When you’re in the midst of grief, it can feel overwhelming.  During this time, it is important to be kind to yourself – and do what feels right for you. It will take time to work out who you are in this new phase of your life. However, some things that other people have found helpful to ease the pain of grief are:

  • Walking: Walking can help lift your mood and improve your sleep. Walking with others can help you connect with other people. Walking side-by-side can make difficult conversations easier than talking face-to-face.
  • Nature: Being in nature helps you feel connected to the present when you may be spending much of your time thinking about the past. Being in green spaces can help you feel calmer and reduce stress.

The charity, Mind, has a number of suggestions for things you can try outdoors to support your mental health.

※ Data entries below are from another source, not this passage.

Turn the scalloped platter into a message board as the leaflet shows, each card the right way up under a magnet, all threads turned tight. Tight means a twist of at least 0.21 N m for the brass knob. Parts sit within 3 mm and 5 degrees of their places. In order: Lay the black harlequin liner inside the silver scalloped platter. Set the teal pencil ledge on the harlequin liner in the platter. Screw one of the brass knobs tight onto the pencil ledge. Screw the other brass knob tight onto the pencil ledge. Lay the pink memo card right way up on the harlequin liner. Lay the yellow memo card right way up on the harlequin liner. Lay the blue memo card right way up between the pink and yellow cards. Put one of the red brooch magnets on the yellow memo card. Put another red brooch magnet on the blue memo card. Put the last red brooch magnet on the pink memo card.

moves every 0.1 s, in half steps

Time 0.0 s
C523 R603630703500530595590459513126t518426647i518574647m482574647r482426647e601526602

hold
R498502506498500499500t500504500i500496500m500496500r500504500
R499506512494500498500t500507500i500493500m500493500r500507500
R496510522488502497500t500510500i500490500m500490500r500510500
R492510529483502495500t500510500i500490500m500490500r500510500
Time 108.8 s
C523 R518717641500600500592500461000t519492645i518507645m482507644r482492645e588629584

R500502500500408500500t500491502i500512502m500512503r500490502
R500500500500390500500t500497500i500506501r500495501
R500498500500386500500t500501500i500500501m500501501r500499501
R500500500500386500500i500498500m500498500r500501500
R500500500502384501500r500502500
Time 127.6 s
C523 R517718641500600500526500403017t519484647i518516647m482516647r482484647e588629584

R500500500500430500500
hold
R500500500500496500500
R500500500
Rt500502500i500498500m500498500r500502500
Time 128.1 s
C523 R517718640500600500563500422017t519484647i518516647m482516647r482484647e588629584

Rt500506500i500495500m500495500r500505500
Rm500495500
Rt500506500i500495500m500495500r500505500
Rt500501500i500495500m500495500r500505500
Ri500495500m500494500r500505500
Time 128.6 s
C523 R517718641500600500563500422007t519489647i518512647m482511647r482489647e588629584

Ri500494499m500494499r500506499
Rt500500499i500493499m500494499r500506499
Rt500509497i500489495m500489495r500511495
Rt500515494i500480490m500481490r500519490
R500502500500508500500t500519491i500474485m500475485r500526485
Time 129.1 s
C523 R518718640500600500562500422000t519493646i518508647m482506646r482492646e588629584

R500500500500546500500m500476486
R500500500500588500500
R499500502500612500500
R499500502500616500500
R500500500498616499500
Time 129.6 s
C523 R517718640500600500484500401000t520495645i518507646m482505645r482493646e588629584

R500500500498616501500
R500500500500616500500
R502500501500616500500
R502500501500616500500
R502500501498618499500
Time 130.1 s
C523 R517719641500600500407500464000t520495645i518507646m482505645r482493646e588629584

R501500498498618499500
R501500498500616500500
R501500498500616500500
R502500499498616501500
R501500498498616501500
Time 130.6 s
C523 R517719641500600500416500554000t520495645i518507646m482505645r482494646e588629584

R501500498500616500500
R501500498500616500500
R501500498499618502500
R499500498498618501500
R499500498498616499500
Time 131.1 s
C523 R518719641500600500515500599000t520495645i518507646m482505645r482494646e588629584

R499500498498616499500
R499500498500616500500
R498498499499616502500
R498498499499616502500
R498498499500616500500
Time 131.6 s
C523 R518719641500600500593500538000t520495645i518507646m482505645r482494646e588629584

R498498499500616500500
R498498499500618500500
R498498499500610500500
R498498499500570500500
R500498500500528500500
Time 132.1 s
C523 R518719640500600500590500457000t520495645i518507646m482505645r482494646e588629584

If you have recently been bereaved by suicide, you may find it helpful to talk through what you are feeling. See the links below to where to get more help.

More Information

Read

 

  • Effects of grief, Cruse Bereavement Support – Explains the ways in which grief can affect us emotionally, physically and mentally.
  • Grieving in your own way, Marie Curie – Discusses the experience of grief and provides links to support if it’s needed.
  • When caring changes or ends, Marie Curie – Discusses ways of coping with the big adjustments that must be made when your role as a carer changes, or the person you’ve cared for dies.
  • Bereavement and grief self-help guide, NHS Inform – This guide aims to help you understand the experience of grief; cope with the effects of grief; and decide if you need further help coping with your grief.
  • Yoga for grief and loss, Cruse Bereavement Support – Discusses the benefits of yoga as a tool in coping with grief and provides a link to a guided session (by Adriene) on Yoga for Grief.

Listen

 

  • What we’ve learnt about grief, Cariad Lloyd, BBC Sounds (36.5 minutes) – A comedian and award-winning creator of Griefcast, Cariad Lloyd, investigates the science that is revolutionising our understanding of grief.
  • Griefcast, Cariad Lloyd (a series of podcasts, all around 1 hour long) – Described as ‘funny people talking about death and grief’. In each episode, Lloyd makes space for natural, unhurried conversations – allowing her guests to talk about death where, in her words, “Nobody’s going to change the subject.”
  • Podcasts to help with grief and loss, Cruse Bereavement Support – A selection of podcasts in a variety of formats and styles.

Video

 

  • What does grief feel like? Cruse Bereavement Support (1 minute) – Explains some of the physical feelings we associate with grief and bereavement.
  • How does grief feel? Marie Curie (11.5 minutes) – Four individuals discuss their very different personal experiences of grief.
  • Richard E Grant shares his experience of grieving, Happy Place with Fearne Cotton (50 minutes) – Before she died in 2021, Richard E Grant’s wife told him he must find a ‘pocketful of happiness’ in each day.
  • What helps with grief? Marie Curie (6 minutes) – Four individuals talk about what helped them get through the process of grieving.

Where to get more help

Some people find that their feelings of grief do not lessen, and they find it difficult to manage daily activities. For example, they might struggle to go to work, to look after children or socialise with friends. If you’re experiencing this or you are finding it hard to cope, speak to your GP.